Int cnullpointcall: m_istatic = 0;

Void cnullpointcall: test1 ()
{
Cout <m_istatic <Endl;
}

Void cnullpointcall: Test2 ()
{
Cout <"very cool! "<Endl;
}

Void cnullpointcall: test3 (INT itest)
{
Cout <itest <Endl;
}

Void cnullpointcall: test4 ()
{
Cout <m_itest <Endl;
}

Are the following codes correct? What will be output?

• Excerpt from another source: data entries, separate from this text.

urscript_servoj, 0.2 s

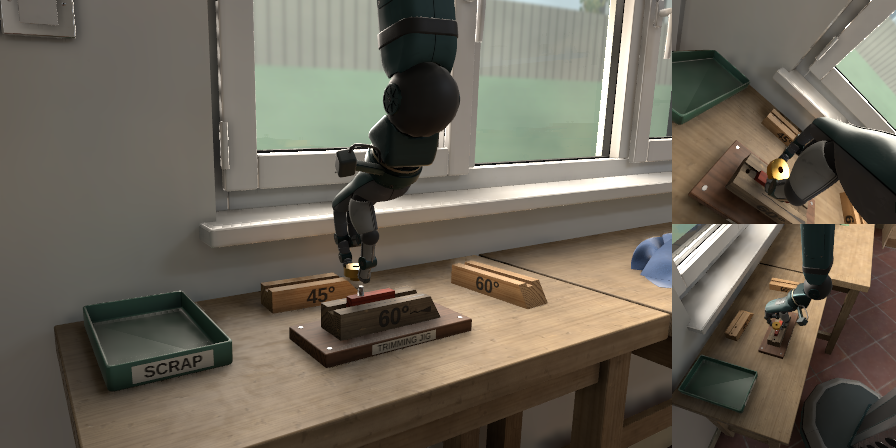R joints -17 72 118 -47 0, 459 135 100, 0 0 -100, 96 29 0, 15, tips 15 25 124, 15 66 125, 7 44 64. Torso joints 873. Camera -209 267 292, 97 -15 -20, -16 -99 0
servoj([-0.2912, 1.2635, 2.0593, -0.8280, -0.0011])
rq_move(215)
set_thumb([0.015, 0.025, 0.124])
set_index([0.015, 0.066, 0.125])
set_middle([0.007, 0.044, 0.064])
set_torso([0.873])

Cnullpointcall * pnull = NULL; // yes, it is to assign a null value to the pointer.
Pnull-> test1 (); // call 1
Pnull-> Test2 (); // call 2
Pnull-> test3 (13); // call 3
Pnull-> test4 (); // call 4

You must be wondering why I asked this question. How can a null pointer be used to call a class member function ?! However, this is surprising: Except for the call 4 line of code, the call of the other three class member functions is successful and the results can be correctly output, the program that contains the three lines of code can run very well.
After careful comparison, we can find the essential difference between the call 4 line code and the other three lines of code: This pointer is used in the member functions of the cnullpointcall class.
For a class member function, not an object corresponds to a separate member function body, but all such objects share this member function body. After the program is compiled, the member function address is determined. This pointer is used to differentiate the data of various objects of this type. All accesses to class data members in the function body will be converted to this-> data member mode.
The this pointer of an object is not part of the object and does not affect the result of sizeof ("object. This scope is within the class. When a non-static member of the struct class in the non-static member function of the class, the compiler automatically transmits the address of the object to the function as an implicit parameter. That is to say, even if you do not write the this pointer, the compiler also adds this during compilation. It serves as an implicit parameter of non-static member functions and accesses to all Members are carried out through this.
For the above example, the value of this is the value of pnull. That is to say, the value of this is null. While test1 () is a static function, the compiler will not pass this pointer to it, so the line of call 1 code can be called correctly (this is equivalent to cnullpointcall: test1 (); For Test2 () and test3 (). Although the compiler will pass the this pointer to these two functions, they do not use the this pointer to invoke member variables of the class, therefore, the call 2 and call 3 lines of code can be called correctly. For the member function test4 (), you need to use the this pointer for the member variable of the callback class, in this case, if the value of this pointer is null, the program will crash.
In fact, we can imagine that the compiler converts test4 () into the following form:

Void cnullpointcall: test4 (cnullpointcall * This)
{
Cout <this-> m_itest <Endl;
}

The line of call 4 code is converted into the following form:

Cnullpointcall: test4 (pnull );

Therefore, the program crashes when m_itest is accessed through this pointer.
Next, let's look at the compilation Code Compiled with VC 2005 to explain in detail the magic this pointer.
The compilation code generated by C ++ code above is in the following form:

Cnullpointcall * pnull = NULL;
0041171e mov dword ptr [pnull], 0
Pnull-> test1 ();
00411725 call cnullpointcall: test1 (411069 H)
Pnull-> Test2 ();
0041172a mov ECx, dword ptr [pnull]
0041172d call cnullpointcall: Test2 (4111e0h)
Pnull-> test3 (13 );
00411732 push 0dh
00411734 mov ECx, dword ptr [pnull]
00411737 call cnullpointcall: test3 (41105ah)
Pnull-> test4 ();
0041173c mov ECx, dword ptr [pnull]
0041173f call cnullpointcall: test4 (411032 H)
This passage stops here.